DECLARE Line_Item_Cursor CURSOR FOR –Declare the cursor

SELECT UnitPrice*Quantity –Multiply unit price times quantity ordered
FROM [order details]
WHERE orderid = 10248 –We are only concerned with invoice 10248

OPEN Line_Item_Cursor –Open the cursor
FETCH NEXT FROM Line_Item_Cursor INTO @LineTotal –Fetch next record
WHILE @@FETCH_STATUS = 0

BEGIN
SET @InvoiceTotal = @InvoiceTotal + @LineTotal –Summarize line items
FETCH NEXT FROM Line_Item_Cursor INTO @LineTotal
END

CLOSE Line_Item_Cursor –Close cursor
DEALLOCATE Line_Item_Cursor –Deallocate cursor
SELECT @InvoiceTotal InvoiceTotal –Display total value of invoice

The result for invoice number 10248 is $440.00.

What the cursor does is to select all of the line items for invoice number 10248, then multiply the quantity ordered times the price to get a line item total, and then it takes each of the line item totals for each record and then adds them all up in order to calculate the total dollar amount for the invoice.

This all works well, but the code is long and hard to read, and performance is not great because a cursor is used. Ideally, for best performance, we need to find another way to accomplish the same goal as above, but without using a cursor.

Instead of using a cursor, let’s rewrite the above code using set-based Transact-SQL instead of a cursor. Here’s what the code looks like:

DECLARE @InvoiceTotal money
SELECT @InvoiceTotal = sum(UnitPrice*Quantity)
FROM [order details]
WHERE orderid = 10248
SELECT @InvoiceTotal InvoiceTotal

The result for invoice number 10248 is $440.00.

Right away, it is obvious that this is a lot less code and that is it more readable. What may not be obvious is that it uses less server resources and performs faster. In our example–with few rows–the time difference is very small, but if many rows are involved, the time difference between the techniques can be substantial.

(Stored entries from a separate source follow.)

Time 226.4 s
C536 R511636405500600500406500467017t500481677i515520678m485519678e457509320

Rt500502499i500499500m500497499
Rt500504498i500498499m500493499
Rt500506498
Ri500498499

The secret here is to use the Transact-SQL “sum” function to summarize the line item totals for you, instead of relying on a cursor. You can use this same technique to help reduce your dependency on using resource-hogging cursors in much of your Transact-SQL code. [6.5, 7.0, 2000, 2005] Updated 6-12-2006

*****

While views are often convenient to use, especially for restricting users from seeing data they should not see, they aren’t always good for performance. So if database performance is your goal, avoid using views (SQL Server 2000/2005 Indexed Views are another story).

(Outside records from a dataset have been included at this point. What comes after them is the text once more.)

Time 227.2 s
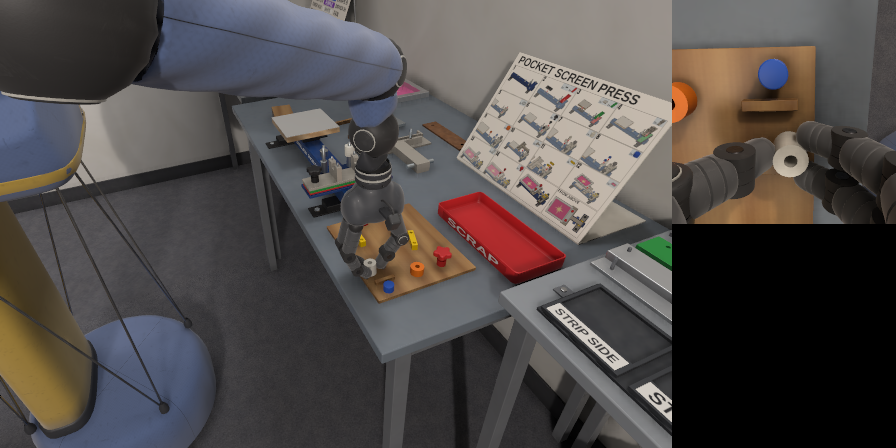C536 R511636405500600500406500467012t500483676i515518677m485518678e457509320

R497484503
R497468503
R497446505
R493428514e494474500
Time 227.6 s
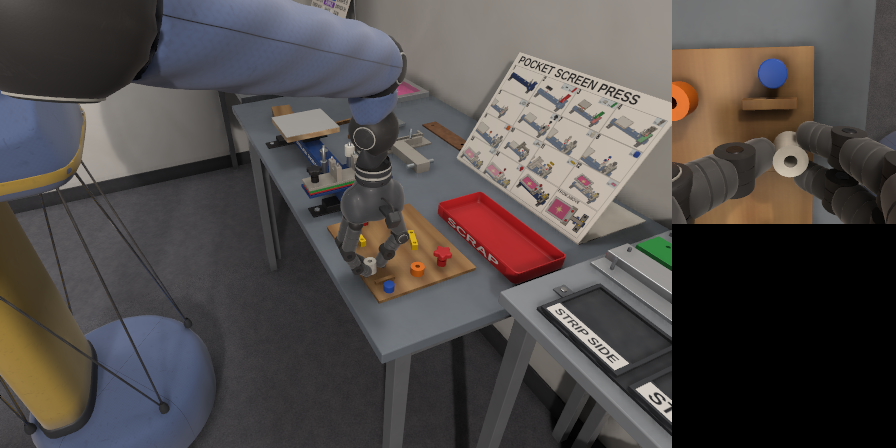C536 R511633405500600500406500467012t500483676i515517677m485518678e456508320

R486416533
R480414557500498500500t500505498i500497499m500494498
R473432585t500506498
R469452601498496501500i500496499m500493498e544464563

When the Query Optimizer gets a request to run a view, it runs it just as if you had run the view’s SELECT statement from the Query Analyzer or Management Studio. If fact, a view runs slightly slower than the same SELECT statement run from the Query Analyzer or Management Studio–but you probably would not notice the small difference–as it is small in simple examples like this.

Another issue with views is that they are often combined (nested) with other code, such as being embedded within another view, a stored procedure, or other T-SQL script. Doing so often makes it more difficult to identify potential performance issues.

Views don’t allow you to add more restrictive WHERE clauses as needed. In other words, they can’t accept input parameters, which are often needed to restrict the amount of records returned. I have seen lazy developers write generic views that return hundreds of thousands of unnecessary rows, and then user other code, such as client code, to filter only those few records that are needed. This is a great waste of SQL Server’s resources.

Instead of embedding SELECT statements in a view, put them in a stored procedure for optimum performance. Not only do you get an added performance boost (in many cases), you can also use the stored procedure to restrict user access to table columns, just as you can with views. [6.5, 7.0, 2000, 2005] Updated 6-12-2006


When using the WHILE statement, don’t avoid the use of BREAK just because some people consider it bad programming form. Often when creating Transact-SQL code using the WHILE statement, you can avoid using BREAK by moving a few lines of code around. If this works in your case, then by all means don’t use BREAK. But if your efforts to avoid using BREAK require you to add additional lines of code that makes your code run slower, then don’t do that. Sometimes, using BREAK can speed up the execution of your WHILE statements. [6.5, 7.0, 2000, 2005] Updated 6-12-2006

*****

One of the advantages of using SQL Server for n-tier applications is that you can offload much (if not most) of the data processing work from the other tiers and place it on SQL Server. The more work you can perform within SQL Server, the fewer the network roundtrips that need to be made between the various tiers and SQL Server. And generally the fewer the network roundtrips, the more scalable and faster the application becomes.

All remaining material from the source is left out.